TRUSTED NEWS LEADER FOR COTTONWOOD, CAMP VERDE & THE VERDE VALLEY
Sat, Dec. 14

Verde Valley pill popping new battleground for MATForce
Six deaths in the Verde Valley linked to prescription medications

Cottonwood Detective Sgt. Tod Moore said there have been six deaths in the Verde Valley linked to prescription medications, often mixed with alcohol, during the past six months alone.

Cottonwood Detective Sgt. Tod Moore said there have been six deaths in the Verde Valley linked to prescription medications, often mixed with alcohol, during the past six months alone.

COTTONWOOD -- MATForce, Yavapai County's substance abuse coalition that brought down the hammer on methamphetamine abuse, is now turning a brighter spotlight on the prescription drug abuse problem.

The Verde Valley Steering Committee spent a work session Wednesday fine-tuning recommendations to reduce the supply of the problem drugs at their source: doctors and pharmacies.

Cottonwood Detective Sgt. Tod Moore, a member of the local steering committee, told members there have been six deaths in the Verde Valley linked to prescription medications, often mixed with alcohol, during the past six months alone.
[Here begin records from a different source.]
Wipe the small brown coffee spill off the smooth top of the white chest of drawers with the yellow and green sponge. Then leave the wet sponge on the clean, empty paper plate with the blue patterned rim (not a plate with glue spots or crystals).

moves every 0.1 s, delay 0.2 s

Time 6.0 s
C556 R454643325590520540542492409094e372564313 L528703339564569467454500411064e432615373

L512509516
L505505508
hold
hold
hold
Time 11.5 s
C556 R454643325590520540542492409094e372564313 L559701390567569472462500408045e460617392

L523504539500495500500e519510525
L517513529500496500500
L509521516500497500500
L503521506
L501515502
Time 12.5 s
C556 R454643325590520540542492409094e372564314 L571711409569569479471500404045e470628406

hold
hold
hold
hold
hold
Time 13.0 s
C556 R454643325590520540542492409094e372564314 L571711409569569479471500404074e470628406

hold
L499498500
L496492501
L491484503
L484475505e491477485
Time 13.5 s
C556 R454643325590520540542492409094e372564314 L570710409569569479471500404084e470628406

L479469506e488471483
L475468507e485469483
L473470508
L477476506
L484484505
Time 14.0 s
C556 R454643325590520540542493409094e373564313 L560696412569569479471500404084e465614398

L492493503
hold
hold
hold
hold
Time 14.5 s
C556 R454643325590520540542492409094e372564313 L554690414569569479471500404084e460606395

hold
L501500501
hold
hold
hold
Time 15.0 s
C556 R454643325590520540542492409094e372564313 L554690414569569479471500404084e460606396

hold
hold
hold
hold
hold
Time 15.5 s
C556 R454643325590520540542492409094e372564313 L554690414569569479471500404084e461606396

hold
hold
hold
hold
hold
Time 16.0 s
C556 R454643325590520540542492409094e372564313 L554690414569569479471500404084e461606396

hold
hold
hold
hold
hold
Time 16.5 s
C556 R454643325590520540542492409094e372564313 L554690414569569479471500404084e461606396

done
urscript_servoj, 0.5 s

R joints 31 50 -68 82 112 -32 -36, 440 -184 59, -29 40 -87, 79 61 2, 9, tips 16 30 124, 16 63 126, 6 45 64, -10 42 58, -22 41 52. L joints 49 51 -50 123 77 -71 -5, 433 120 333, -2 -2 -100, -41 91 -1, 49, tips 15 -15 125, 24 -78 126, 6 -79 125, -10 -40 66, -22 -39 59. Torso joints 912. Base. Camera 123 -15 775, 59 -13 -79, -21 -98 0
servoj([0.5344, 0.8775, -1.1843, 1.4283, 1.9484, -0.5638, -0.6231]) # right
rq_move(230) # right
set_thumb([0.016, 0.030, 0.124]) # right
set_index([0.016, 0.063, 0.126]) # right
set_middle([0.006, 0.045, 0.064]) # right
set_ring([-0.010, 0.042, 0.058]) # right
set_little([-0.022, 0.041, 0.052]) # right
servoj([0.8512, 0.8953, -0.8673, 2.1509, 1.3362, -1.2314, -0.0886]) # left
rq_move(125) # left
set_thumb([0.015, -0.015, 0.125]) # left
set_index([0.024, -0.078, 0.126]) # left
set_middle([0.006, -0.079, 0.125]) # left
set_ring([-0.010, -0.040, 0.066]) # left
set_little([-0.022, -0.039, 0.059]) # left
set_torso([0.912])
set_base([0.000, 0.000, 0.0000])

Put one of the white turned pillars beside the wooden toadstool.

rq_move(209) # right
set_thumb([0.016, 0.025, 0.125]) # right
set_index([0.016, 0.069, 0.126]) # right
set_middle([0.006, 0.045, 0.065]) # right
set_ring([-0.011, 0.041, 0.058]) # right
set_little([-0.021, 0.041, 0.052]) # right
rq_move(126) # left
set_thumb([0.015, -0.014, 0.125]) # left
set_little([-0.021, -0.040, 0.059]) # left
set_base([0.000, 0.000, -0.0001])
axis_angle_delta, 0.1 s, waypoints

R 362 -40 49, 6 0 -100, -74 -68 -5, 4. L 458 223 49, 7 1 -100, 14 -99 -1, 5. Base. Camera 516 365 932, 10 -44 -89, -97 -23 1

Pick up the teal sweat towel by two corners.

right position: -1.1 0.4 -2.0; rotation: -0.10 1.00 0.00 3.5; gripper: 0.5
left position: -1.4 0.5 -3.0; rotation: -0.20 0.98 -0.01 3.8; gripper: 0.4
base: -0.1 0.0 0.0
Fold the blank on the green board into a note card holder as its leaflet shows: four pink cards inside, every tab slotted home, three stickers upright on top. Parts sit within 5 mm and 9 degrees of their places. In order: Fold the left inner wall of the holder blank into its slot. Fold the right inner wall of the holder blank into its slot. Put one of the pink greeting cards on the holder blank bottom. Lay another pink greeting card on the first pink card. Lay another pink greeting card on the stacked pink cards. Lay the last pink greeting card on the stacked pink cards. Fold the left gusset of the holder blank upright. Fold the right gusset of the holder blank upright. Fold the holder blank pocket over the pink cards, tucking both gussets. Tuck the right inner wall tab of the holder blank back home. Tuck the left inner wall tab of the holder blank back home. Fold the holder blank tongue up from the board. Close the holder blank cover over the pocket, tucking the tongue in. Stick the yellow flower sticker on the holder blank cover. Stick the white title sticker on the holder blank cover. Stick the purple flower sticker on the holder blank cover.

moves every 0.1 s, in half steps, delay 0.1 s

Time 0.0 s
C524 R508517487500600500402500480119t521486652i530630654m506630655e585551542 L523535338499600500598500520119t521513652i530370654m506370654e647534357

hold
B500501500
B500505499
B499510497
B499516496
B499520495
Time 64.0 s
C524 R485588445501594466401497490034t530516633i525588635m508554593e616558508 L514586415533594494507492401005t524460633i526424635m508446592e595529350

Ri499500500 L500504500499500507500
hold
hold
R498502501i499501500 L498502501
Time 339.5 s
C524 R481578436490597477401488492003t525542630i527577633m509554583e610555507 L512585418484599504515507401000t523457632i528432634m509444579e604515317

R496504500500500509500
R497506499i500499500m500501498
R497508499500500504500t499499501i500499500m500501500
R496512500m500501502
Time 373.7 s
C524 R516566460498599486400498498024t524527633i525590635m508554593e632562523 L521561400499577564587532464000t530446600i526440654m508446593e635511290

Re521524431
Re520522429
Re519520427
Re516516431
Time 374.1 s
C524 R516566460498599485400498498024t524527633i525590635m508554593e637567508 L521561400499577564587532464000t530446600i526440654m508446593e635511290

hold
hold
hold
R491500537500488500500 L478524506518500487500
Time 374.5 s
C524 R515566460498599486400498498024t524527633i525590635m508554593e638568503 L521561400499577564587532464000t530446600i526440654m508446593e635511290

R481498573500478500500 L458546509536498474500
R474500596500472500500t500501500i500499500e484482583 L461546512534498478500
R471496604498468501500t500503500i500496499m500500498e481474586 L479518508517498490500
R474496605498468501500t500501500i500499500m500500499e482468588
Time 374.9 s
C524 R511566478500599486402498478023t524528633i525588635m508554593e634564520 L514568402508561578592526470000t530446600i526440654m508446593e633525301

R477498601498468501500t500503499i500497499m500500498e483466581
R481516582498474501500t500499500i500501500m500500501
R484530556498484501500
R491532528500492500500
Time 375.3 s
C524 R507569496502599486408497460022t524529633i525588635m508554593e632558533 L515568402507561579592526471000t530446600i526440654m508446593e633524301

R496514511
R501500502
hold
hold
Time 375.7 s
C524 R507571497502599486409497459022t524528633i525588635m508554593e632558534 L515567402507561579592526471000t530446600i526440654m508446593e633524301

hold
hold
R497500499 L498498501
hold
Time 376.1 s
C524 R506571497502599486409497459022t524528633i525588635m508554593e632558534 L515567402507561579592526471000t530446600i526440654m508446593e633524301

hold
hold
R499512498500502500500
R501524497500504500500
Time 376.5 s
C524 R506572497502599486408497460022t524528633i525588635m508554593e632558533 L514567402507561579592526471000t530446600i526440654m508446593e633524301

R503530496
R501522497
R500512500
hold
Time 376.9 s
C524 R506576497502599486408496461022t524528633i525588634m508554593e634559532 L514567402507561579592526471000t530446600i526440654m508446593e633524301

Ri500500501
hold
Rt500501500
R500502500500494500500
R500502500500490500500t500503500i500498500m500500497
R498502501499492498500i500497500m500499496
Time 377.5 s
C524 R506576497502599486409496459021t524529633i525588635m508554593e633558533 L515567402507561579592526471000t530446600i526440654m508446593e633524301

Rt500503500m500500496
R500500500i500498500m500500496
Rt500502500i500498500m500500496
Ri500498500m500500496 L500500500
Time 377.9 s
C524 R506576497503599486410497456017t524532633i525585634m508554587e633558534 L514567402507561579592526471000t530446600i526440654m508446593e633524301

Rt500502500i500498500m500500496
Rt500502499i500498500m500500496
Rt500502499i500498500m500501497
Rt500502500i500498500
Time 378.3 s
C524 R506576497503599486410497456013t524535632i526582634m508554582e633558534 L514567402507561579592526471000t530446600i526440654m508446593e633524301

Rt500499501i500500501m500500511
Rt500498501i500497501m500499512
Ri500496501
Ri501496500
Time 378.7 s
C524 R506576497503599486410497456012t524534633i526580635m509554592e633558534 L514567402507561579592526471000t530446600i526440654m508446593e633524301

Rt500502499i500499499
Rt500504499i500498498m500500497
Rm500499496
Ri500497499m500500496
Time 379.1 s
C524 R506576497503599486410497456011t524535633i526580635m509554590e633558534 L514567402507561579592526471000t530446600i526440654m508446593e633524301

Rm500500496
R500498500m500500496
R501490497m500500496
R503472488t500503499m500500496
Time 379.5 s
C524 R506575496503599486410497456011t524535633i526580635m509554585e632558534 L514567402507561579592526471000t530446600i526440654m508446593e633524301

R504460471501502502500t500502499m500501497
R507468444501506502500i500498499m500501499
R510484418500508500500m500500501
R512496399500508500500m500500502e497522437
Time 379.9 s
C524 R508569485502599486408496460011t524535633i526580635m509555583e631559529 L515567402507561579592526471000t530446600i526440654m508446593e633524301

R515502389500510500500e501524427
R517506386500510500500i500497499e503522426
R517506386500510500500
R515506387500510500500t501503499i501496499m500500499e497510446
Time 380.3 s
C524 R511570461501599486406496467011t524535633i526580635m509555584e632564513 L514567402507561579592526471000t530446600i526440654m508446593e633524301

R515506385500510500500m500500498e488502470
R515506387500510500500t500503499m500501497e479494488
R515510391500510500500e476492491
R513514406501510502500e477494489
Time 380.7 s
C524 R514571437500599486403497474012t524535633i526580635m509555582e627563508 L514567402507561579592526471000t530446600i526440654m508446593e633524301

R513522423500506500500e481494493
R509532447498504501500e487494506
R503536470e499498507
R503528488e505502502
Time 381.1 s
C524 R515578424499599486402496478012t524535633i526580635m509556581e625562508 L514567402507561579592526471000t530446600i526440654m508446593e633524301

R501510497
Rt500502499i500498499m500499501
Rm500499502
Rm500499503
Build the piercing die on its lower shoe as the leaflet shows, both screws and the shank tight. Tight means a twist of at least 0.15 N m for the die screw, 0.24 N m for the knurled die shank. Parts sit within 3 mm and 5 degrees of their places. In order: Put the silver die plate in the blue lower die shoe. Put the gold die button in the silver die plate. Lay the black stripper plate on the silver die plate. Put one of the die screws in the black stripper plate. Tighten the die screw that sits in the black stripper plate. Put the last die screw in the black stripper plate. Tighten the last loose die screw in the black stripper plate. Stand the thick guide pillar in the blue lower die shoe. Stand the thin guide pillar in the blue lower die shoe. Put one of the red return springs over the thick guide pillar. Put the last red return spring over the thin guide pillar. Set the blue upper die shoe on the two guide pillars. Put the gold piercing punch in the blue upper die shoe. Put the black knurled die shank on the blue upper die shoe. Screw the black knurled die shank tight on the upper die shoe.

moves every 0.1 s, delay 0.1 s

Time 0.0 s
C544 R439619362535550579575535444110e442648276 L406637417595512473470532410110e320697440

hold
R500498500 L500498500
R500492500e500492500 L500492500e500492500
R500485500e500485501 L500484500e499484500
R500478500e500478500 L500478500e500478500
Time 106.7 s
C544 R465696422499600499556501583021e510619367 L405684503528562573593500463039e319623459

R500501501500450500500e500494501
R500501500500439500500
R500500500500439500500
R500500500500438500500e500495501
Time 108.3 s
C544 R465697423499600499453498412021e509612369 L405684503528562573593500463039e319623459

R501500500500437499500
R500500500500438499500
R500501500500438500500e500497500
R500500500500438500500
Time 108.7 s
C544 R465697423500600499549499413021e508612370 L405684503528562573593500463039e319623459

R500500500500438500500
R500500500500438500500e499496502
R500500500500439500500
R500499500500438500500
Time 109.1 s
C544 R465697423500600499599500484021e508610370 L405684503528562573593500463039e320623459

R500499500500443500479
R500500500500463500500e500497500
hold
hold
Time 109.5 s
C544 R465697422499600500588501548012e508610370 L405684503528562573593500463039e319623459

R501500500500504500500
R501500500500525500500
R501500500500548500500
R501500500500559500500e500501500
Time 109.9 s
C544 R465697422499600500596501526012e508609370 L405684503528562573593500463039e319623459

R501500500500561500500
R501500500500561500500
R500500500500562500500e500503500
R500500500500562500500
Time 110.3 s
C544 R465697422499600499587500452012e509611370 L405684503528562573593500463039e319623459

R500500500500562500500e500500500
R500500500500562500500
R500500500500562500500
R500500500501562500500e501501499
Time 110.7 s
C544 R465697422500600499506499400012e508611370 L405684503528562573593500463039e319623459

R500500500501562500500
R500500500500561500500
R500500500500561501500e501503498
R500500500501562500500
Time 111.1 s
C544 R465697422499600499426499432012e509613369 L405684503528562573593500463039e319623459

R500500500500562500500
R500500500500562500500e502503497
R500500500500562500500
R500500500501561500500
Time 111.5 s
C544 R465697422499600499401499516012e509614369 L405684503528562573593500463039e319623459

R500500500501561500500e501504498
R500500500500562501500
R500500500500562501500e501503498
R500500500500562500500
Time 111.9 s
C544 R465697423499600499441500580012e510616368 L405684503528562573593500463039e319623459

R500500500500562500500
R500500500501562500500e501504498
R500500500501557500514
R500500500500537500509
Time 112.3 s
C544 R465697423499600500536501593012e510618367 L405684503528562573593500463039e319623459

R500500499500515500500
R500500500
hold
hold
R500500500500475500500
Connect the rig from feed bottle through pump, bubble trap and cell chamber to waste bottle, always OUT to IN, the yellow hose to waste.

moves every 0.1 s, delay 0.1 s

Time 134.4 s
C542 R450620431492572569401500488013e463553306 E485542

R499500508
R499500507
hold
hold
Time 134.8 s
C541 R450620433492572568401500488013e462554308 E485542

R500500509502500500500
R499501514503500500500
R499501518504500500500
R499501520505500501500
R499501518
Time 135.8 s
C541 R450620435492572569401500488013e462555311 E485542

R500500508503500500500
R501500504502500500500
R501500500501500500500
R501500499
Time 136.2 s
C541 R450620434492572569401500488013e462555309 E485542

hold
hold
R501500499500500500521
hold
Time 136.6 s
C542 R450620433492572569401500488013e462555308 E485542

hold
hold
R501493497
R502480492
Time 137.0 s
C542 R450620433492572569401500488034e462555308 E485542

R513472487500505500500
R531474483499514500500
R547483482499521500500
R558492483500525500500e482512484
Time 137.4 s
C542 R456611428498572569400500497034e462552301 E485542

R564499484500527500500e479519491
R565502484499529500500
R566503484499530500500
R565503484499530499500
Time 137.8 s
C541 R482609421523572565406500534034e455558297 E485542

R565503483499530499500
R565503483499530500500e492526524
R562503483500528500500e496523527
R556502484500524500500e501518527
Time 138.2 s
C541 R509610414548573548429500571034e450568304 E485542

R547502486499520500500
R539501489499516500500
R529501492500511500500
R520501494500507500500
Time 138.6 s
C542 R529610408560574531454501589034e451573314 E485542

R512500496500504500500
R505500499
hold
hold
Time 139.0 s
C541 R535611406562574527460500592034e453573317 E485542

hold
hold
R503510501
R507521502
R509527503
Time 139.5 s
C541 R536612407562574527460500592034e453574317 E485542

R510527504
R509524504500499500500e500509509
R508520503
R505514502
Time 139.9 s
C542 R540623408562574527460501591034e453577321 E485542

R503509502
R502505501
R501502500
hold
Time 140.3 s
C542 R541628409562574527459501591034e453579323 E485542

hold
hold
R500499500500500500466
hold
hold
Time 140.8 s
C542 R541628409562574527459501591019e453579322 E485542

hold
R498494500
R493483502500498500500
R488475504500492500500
MATForce, co-chaired by Yavapai County Attorney Sheila Polk and Cottonwood City Manager Doug Bartosh, has already been active in a campaign to get expired and unused medications out of home medicine cabinets.

MATForce Director Marilee Fowler says the group's Dump the Drugs campaigns throughout Yavapai County have collected 5,000 pounds of prescription medications.

Another Dump the Drugs event will be part of the Cottonwood area National Night Out Aug. 2 at the Cottonwood Kids Park.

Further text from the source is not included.